Understanding how Deep Learning learns to play SET®

In the past few years, deep learning has seen incredible success in image recognition applications. In this post I examine how to train a convolutional neural network to recognize playing card images from a game called SET®, explore the structure of the model to get some insight into what it is “seeing”, and present a webcam application that uses the deployed model in a near-realtime setting.
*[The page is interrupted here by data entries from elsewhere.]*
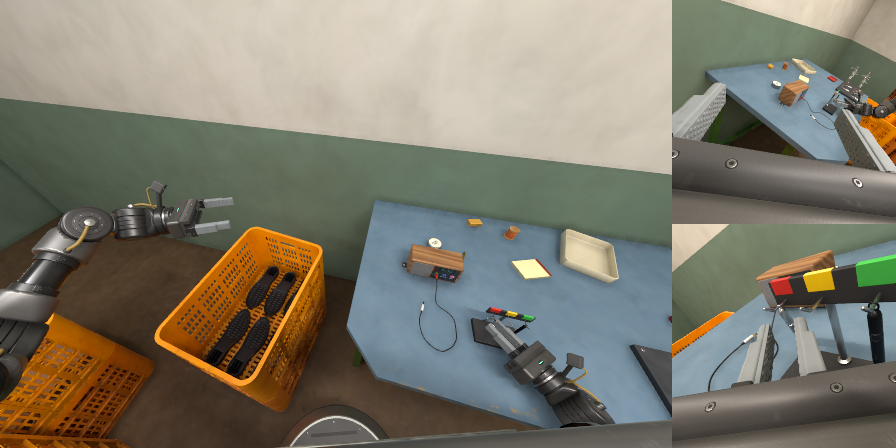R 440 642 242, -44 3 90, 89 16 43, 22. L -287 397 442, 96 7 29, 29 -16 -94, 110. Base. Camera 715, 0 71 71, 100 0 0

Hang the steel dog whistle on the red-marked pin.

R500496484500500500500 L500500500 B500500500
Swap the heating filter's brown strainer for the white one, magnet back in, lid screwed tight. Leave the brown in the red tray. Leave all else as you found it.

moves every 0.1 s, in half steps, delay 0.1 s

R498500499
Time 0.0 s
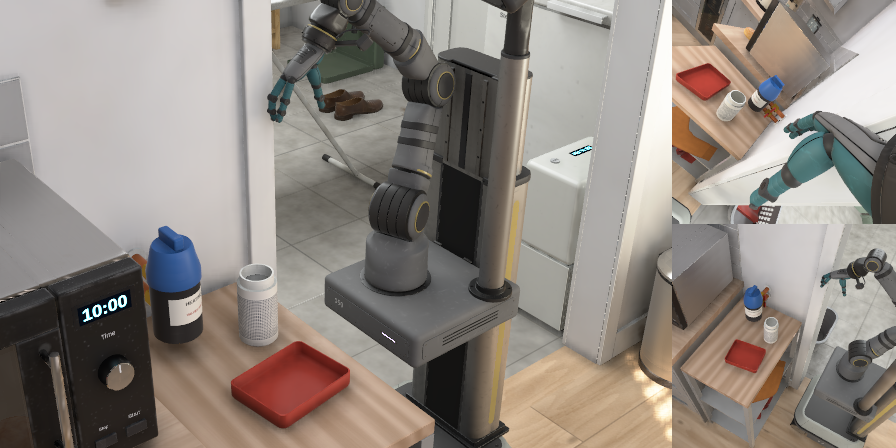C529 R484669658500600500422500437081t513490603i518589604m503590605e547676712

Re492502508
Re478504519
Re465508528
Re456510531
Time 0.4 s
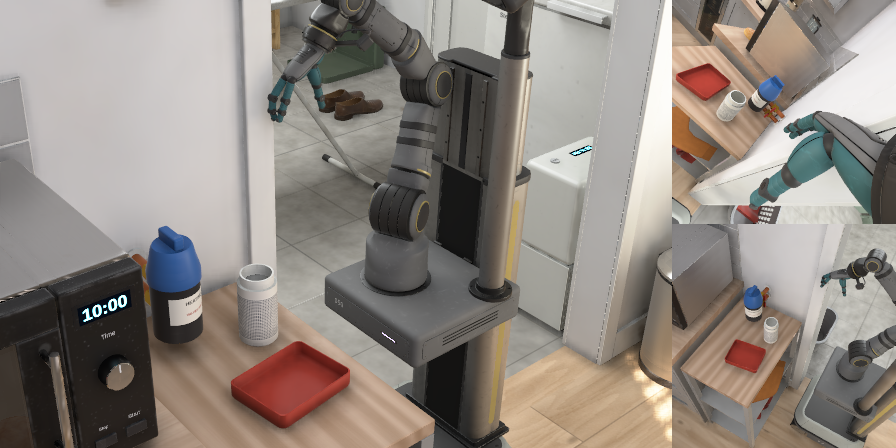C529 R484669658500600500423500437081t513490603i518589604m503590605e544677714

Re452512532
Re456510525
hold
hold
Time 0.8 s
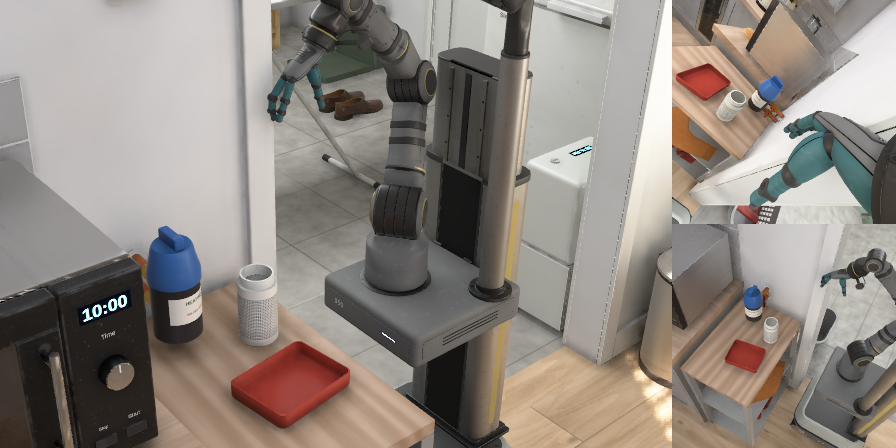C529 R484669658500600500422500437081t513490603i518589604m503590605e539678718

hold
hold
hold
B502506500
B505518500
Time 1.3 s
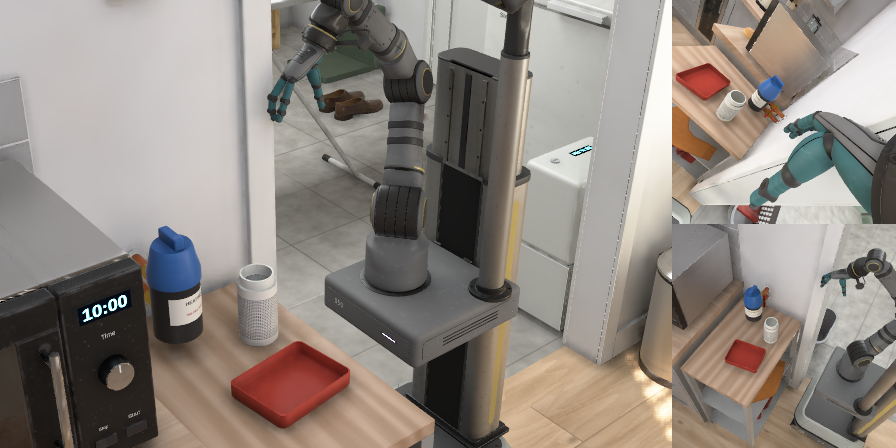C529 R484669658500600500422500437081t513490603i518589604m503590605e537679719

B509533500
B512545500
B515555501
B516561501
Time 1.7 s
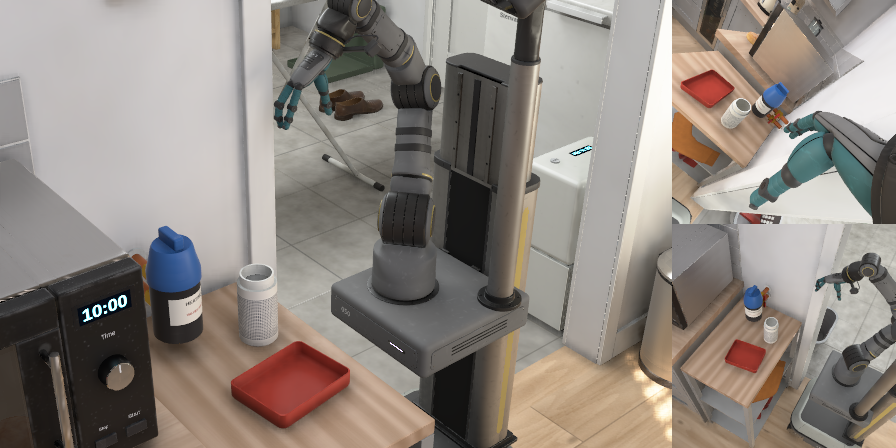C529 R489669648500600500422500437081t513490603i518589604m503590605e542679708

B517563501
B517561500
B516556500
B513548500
SET is a card game where the objective is to find triples of cards, called SETs, which meet certain matching criteria. Each card has four attributes: number, color, shading, and shape. And each attribute comes in three varieties: 1, 2, 3, (for the number attribute); green, red, purple, (color); empty, striped, solid, (shading); and diamond, oval, squiggle (shape). A pack contains one of each of the possible 81 (3×3×3×3) cards.
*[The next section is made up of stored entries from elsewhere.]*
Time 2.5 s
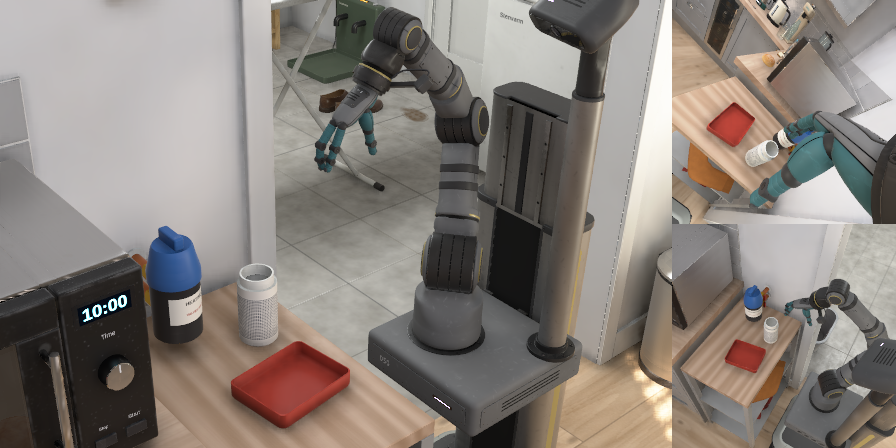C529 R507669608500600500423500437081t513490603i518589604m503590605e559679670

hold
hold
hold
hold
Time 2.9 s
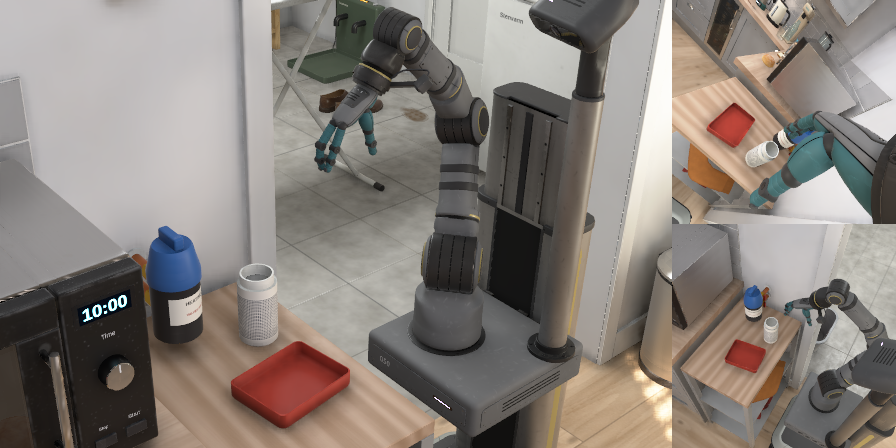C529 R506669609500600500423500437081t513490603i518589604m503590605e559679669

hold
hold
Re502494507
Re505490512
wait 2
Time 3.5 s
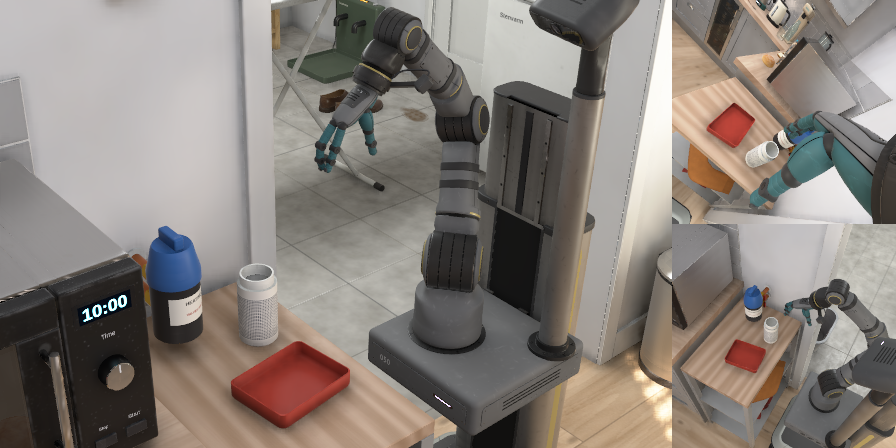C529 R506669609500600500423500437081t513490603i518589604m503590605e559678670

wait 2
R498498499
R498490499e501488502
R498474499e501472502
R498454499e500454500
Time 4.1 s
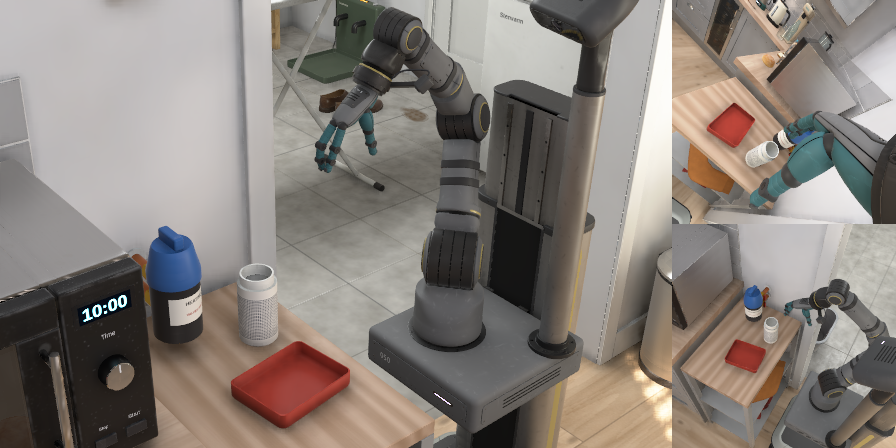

A SET is a collection of three cards where each attribute is either the same for each card in the collection, or distinct for each card. For example, the following is a SET, because the shading and shapes are all the same, while the color and number are all different.But these three cards do not form a SET, since the cards are neither all the same color, nor all different colors:

To play the game, one player lays out 12 cards face up on a table. Players then try to find a SET in the layout. The first player to find one takes the SET and replaces it with three cards from the deck. The winner is the player with the most SETs when the cards run out and no more SETs can be found. It’s also possible for only one player to play the game, patience-style.

The Challenge

How easy is it to get a computer to play a game of SET? A simulated SET computer game is actually no computational challenge at all. This is because the program simply needs to evaluate each triple in the 12 cards, and check if it’s a SET. There are (12 choose 3) = 12!/(3!9!) = 220 triples in 12 cards, so it is trivial for a computer to check them all in a fraction of a second. A human stands no chance of beating the computer. (By the way, for more on the mathematics of SET, have a look at The Joy of SET by McMahon et al.)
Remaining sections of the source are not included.